Won By John McCain, the Bobble-Election held by the Manchester (N.H.) Monarchs of the AHL last Friday. Before their game against the Wilkes-Barre/Scranton Penguins the Monarchs stocked up on 1,000 bobbleheads of the Republican presidential candidate and 1,000 of Democratic nominee Barack Obama. Fans at Verizon Wireless Arena were given their choice of bobblehead as they entered, and the first candidate to have his supply exhausted was declared the victor. McCain won by 32 bobbleheads, giving him 50.8% of the vote. The Monarchs' result contradicts a Boston Globe poll, released Sunday, which had Obama ahead by 15 percentage points in New Hampshire.
Won By Norm Duke, the PBA World Championship in Wichita, Kans., on Sunday, making him the first PBA Tour bowler in history to win three consecutive majors. Duke, 44, also won the Denny's World Championship last February and the U.S. Open in March. This was Duke's second straight World Championship win.

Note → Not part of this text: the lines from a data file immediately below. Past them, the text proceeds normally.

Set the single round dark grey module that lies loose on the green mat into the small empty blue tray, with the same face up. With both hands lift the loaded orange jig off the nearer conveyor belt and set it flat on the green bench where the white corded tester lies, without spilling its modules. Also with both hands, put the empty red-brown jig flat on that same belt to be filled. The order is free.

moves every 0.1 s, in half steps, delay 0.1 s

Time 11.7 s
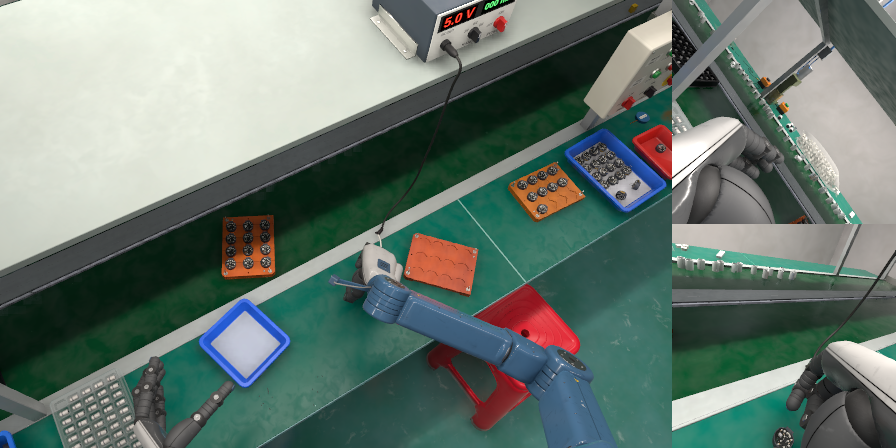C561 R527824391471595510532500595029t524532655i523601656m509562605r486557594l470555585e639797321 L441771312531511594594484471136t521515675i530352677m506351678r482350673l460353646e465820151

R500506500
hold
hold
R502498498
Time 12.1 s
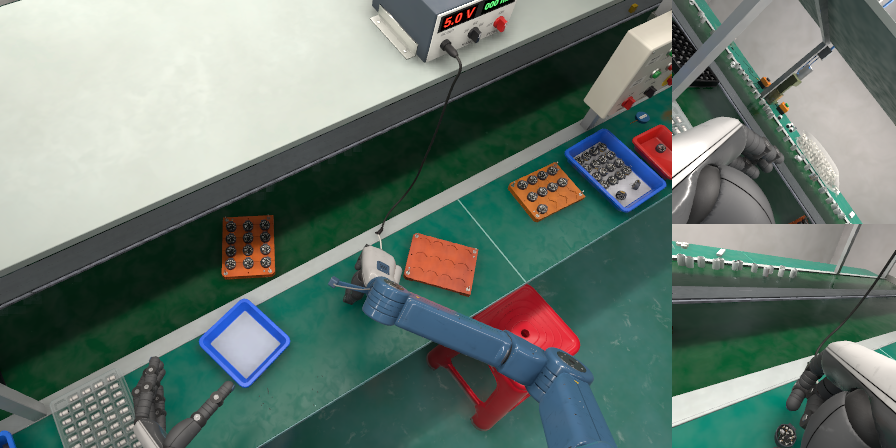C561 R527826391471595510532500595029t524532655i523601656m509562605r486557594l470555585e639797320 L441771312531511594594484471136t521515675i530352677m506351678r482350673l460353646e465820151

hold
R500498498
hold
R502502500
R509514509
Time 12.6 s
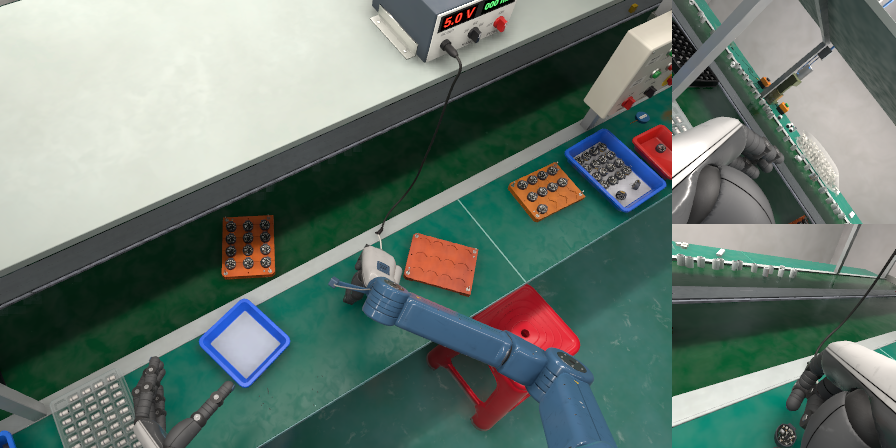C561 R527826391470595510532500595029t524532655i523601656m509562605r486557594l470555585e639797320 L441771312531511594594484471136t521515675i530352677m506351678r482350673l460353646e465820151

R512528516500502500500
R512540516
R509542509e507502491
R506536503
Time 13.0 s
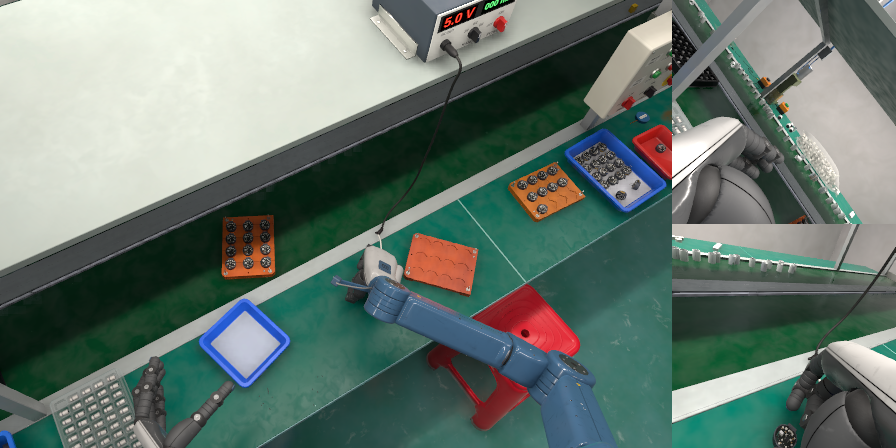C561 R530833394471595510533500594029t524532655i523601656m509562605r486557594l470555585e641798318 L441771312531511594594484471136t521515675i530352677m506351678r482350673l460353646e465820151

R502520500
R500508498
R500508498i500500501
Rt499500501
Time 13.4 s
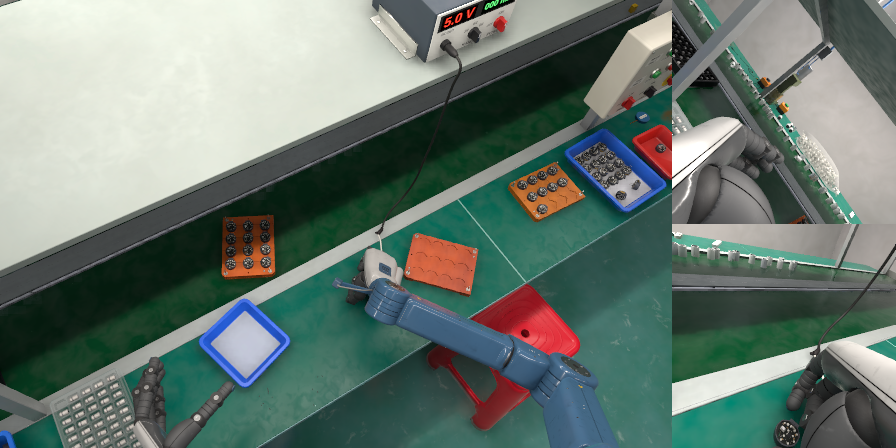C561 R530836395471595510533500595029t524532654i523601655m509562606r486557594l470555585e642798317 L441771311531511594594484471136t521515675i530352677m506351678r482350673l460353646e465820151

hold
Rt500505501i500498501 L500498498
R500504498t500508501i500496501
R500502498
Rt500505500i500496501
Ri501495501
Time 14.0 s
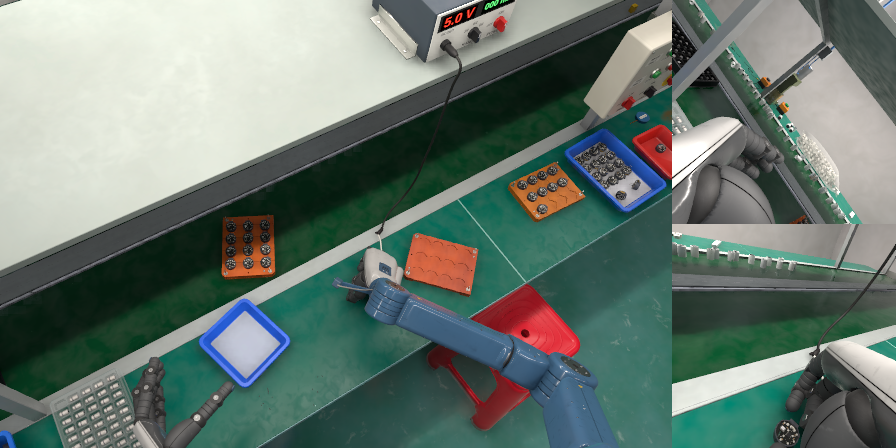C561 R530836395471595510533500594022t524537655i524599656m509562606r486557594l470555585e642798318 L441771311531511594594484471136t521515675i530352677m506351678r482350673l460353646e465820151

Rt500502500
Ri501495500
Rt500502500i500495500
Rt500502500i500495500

Hosted By Palestine for the first time, an international soccer match. Palestine, ranked 180th out of 207 teams in the world, played Jordan to a 1-1 draw in a friendly on Sunday. The game took place at Al-Husseini Stadium--the only regulation-sized field on the West Bank--in the town of al-Ram. The stadium recently had a $4 million renovation financed by FIFA. Said FIFA president Sepp Blatter, who was in attendance, "We are here to realize a dream, that is the national team of Palestine playing in its own stadium."